The partnership is emblematic of a broader shift in how 5G networks are being built. Mobile operators are increasingly interested in disaggregated architectures—networks where the radio units, distributed processing units, and centralized control units can come from different suppliers and still work together. That flexibility requires rigorous conformance testing and performance validation. Keysight's test solutions are designed to handle that verification across radio and optical domains, ensuring that each component meets specification and that the system as a whole delivers the performance carriers promise their customers.
Citações Notáveis
It is important to align our efforts with 5G leaders such as Keysight to navigate complexities introduced by open RAN.— Xin Huang, CEO of ArrayComm
ArrayComm's choice reflects appreciation for an integrated portfolio that enables them to speed validation of 4G and 5G solutions across different chipset platforms.— Giampaolo Tardioli, VP of Keysight's network access test group
A Conversa do Hearth Outra perspectiva sobre a história
Why does ArrayComm need Keysight's help? Can't they just build their equipment and ship it?

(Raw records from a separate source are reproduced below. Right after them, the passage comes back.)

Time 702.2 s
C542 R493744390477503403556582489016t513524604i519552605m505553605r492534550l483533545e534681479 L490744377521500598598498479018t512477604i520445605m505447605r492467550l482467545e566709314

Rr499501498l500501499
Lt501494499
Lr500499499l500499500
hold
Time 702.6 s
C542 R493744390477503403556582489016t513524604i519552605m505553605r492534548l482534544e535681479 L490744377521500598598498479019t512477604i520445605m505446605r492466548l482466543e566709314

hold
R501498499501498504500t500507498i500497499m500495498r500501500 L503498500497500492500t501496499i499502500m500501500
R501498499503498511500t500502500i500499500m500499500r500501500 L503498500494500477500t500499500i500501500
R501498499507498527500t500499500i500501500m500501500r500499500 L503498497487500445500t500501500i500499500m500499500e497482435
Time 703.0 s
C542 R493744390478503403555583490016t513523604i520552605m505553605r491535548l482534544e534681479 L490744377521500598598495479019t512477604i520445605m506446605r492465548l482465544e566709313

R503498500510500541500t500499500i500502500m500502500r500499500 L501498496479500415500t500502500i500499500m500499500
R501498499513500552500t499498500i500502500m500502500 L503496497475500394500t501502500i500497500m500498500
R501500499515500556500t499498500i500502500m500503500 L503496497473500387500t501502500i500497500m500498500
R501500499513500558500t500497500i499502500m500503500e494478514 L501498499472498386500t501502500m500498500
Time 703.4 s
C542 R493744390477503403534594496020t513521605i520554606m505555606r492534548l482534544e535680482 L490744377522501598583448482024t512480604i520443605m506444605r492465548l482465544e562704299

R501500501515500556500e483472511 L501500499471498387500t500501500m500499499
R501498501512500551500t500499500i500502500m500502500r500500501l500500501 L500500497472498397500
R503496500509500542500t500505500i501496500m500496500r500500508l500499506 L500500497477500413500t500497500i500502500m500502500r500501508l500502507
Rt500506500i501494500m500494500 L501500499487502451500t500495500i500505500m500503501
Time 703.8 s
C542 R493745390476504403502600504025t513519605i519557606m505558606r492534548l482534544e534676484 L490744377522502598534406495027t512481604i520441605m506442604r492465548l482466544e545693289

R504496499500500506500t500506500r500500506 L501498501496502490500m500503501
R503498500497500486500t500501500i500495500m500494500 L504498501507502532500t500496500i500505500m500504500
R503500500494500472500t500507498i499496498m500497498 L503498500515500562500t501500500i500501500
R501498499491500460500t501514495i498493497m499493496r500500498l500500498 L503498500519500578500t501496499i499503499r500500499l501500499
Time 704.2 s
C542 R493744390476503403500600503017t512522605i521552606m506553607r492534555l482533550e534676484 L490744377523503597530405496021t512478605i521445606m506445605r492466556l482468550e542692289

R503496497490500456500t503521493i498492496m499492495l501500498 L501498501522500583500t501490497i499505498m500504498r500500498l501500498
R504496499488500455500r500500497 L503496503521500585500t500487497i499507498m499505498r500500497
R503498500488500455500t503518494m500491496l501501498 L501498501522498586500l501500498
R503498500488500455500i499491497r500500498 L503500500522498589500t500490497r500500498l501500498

They could, but it would fail in the field. O-RAN is a standard, which means ArrayComm's gear has to prove it meets that standard and works with equipment from other vendors. That requires specialized test equipment they don't make themselves.
So this is really about open standards forcing companies to be more rigorous?
Partly. But it's also about the economics. When you're locked into one vendor, that vendor tests everything. With O-RAN, each vendor tests their piece, but they all have to prove interoperability. That's more work, but it's the price of breaking the monopoly.
What does ArrayComm actually make that needs testing?
Physical layer software and hardware for base stations—the radio equipment that talks to phones. They're building components that fit into the O-RAN architecture, so they need to validate that their transmitters, receivers, and antenna systems work correctly.
And Keysight's tools simulate real phones and traffic?
Yes. They have a platform that emulates user equipment—it acts like thousands of phones connecting to the network—and another that generates realistic data traffic. You can't just test in a lab with a single connection. You need to see how the equipment behaves under load, with real protocol behavior.
Does this partnership mean O-RAN is actually happening, or is it still theoretical?
It's happening. Carriers are deploying it. But it's still early. Partnerships like this one are how the ecosystem matures—vendors proving their gear works, building confidence that the standard actually delivers on its promise.